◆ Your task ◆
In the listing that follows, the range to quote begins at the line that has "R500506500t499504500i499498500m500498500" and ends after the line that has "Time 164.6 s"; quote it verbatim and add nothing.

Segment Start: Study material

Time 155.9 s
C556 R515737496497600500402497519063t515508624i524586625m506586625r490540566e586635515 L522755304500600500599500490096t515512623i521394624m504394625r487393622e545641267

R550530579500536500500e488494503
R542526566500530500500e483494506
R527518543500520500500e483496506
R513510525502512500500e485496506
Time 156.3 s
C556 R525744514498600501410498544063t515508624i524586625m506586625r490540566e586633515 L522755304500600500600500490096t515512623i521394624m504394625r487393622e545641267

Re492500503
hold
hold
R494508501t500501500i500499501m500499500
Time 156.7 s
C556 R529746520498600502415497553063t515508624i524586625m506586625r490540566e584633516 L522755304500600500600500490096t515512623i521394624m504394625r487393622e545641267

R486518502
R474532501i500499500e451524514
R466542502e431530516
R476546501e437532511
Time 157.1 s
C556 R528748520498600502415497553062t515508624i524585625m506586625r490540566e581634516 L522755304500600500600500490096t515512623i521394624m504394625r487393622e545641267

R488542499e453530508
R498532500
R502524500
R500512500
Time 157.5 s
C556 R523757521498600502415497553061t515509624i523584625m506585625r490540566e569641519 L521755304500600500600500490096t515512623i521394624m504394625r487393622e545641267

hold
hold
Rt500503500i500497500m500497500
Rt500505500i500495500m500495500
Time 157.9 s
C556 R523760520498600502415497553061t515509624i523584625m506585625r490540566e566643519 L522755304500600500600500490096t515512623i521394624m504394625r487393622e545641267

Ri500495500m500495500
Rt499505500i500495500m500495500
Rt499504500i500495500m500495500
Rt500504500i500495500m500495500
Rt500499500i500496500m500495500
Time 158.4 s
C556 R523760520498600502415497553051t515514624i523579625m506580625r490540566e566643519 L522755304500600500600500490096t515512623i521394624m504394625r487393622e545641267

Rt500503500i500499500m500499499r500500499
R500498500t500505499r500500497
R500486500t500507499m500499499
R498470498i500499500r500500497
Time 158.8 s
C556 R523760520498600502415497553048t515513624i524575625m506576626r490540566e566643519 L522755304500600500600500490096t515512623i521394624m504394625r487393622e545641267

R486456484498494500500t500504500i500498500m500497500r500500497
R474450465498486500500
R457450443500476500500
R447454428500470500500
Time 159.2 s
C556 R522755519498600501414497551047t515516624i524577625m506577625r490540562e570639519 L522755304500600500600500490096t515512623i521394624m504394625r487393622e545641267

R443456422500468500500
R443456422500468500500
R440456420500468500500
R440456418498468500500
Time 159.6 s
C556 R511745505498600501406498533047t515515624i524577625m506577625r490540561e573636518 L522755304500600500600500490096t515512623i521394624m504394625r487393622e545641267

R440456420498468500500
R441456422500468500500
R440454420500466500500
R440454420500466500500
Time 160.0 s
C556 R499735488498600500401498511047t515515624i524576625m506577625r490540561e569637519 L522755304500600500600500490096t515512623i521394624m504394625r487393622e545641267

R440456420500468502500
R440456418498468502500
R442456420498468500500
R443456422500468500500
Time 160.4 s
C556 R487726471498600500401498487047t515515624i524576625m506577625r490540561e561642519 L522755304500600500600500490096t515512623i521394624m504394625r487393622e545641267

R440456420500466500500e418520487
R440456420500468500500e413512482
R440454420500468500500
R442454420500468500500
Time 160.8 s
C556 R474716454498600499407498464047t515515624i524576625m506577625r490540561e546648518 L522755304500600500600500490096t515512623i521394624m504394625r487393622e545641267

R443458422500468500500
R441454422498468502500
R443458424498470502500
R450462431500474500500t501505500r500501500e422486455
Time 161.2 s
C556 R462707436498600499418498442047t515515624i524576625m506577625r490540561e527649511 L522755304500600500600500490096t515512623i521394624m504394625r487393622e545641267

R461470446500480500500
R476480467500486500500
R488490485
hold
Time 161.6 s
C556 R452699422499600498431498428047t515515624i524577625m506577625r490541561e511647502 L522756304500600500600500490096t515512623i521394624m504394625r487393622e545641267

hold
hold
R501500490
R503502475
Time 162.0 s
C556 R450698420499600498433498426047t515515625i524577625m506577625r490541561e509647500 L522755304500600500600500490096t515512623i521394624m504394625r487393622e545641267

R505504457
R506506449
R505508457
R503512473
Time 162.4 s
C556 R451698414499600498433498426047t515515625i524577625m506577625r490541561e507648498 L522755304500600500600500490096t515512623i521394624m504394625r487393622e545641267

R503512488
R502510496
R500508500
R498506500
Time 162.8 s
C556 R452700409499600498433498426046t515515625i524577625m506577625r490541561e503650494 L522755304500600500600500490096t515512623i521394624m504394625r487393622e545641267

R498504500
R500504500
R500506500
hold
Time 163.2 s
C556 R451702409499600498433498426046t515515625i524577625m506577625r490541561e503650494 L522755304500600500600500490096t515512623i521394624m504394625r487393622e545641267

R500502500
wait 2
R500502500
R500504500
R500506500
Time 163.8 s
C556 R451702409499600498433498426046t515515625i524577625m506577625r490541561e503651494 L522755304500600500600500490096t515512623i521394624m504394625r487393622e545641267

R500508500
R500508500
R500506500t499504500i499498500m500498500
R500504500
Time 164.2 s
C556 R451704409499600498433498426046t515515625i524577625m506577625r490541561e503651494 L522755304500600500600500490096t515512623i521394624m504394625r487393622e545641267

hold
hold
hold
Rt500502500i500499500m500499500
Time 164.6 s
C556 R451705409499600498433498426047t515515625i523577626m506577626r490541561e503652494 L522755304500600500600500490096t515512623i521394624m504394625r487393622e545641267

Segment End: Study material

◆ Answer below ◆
R500506500t499504500i499498500m500498500
R500504500
Time 164.2 s
C556 R451704409499600498433498426046t515515625i524577625m506577625r490541561e503651494 L522755304500600500600500490096t515512623i521394624m504394625r487393622e545641267

hold
hold
hold
Rt500502500i500499500m500499500
Time 164.6 s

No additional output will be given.